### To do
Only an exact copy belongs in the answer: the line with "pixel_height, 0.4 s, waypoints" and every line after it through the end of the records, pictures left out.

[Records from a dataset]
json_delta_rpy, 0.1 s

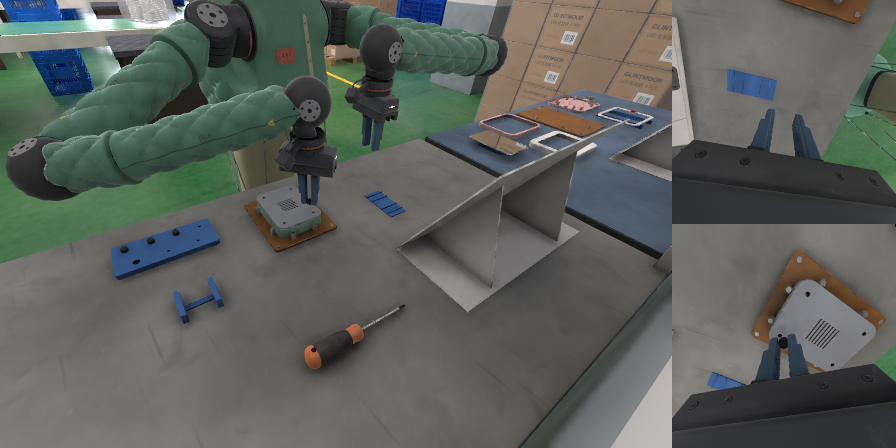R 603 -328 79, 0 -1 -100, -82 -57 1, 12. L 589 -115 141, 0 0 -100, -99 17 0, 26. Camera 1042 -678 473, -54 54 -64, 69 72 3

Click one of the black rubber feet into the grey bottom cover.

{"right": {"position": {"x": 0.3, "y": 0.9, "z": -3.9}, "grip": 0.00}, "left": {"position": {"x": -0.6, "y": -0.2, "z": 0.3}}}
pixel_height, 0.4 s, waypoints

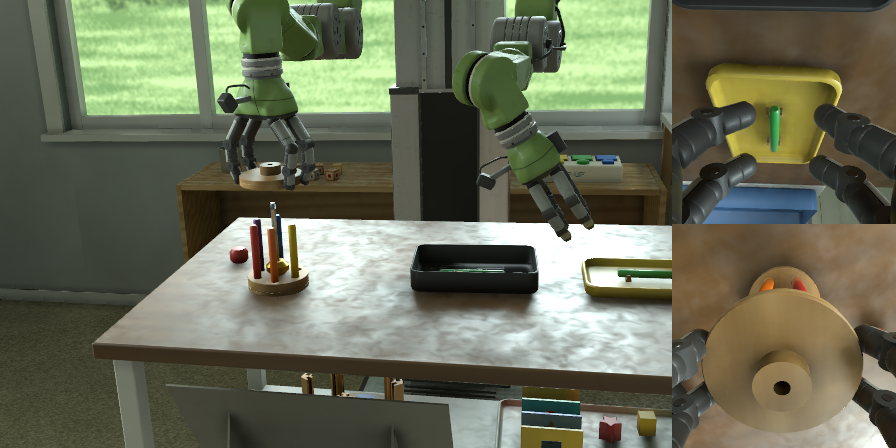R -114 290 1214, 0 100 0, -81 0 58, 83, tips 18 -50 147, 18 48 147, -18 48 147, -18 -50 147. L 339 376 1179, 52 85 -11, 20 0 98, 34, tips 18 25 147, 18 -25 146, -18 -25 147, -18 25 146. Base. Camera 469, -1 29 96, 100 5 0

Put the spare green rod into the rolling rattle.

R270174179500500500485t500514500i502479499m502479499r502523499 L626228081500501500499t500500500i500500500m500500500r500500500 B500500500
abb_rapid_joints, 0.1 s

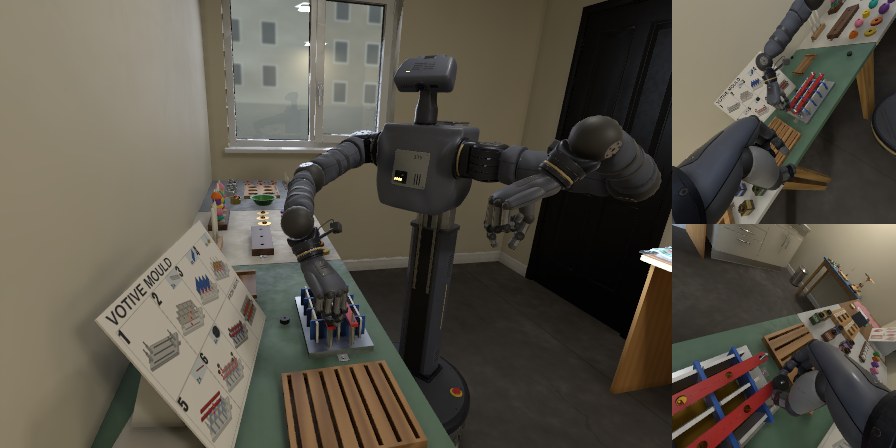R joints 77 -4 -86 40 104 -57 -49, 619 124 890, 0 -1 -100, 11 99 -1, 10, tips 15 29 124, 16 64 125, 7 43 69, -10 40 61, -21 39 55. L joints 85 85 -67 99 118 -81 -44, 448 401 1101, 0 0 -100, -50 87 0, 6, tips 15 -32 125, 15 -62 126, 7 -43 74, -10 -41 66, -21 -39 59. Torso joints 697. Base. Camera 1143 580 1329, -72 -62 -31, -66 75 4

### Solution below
pixel_height, 0.4 s, waypoints

R -114 290 1214, 0 100 0, -81 0 58, 83, tips 18 -50 147, 18 48 147, -18 48 147, -18 -50 147. L 339 376 1179, 52 85 -11, 20 0 98, 34, tips 18 25 147, 18 -25 146, -18 -25 147, -18 25 146. Base. Camera 469, -1 29 96, 100 5 0

Put the spare green rod into the rolling rattle.

R270174179500500500485t500514500i502479499m502479499r502523499 L626228081500501500499t500500500i500500500m500500500r500500500 B500500500
abb_rapid_joints, 0.1 s

R joints 77 -4 -86 40 104 -57 -49, 619 124 890, 0 -1 -100, 11 99 -1, 10, tips 15 29 124, 16 64 125, 7 43 69, -10 40 61, -21 39 55. L joints 85 85 -67 99 118 -81 -44, 448 401 1101, 0 0 -100, -50 87 0, 6, tips 15 -32 125, 15 -62 126, 7 -43 74, -10 -41 66, -21 -39 59. Torso joints 697. Base. Camera 1143 580 1329, -72 -62 -31, -66 75 4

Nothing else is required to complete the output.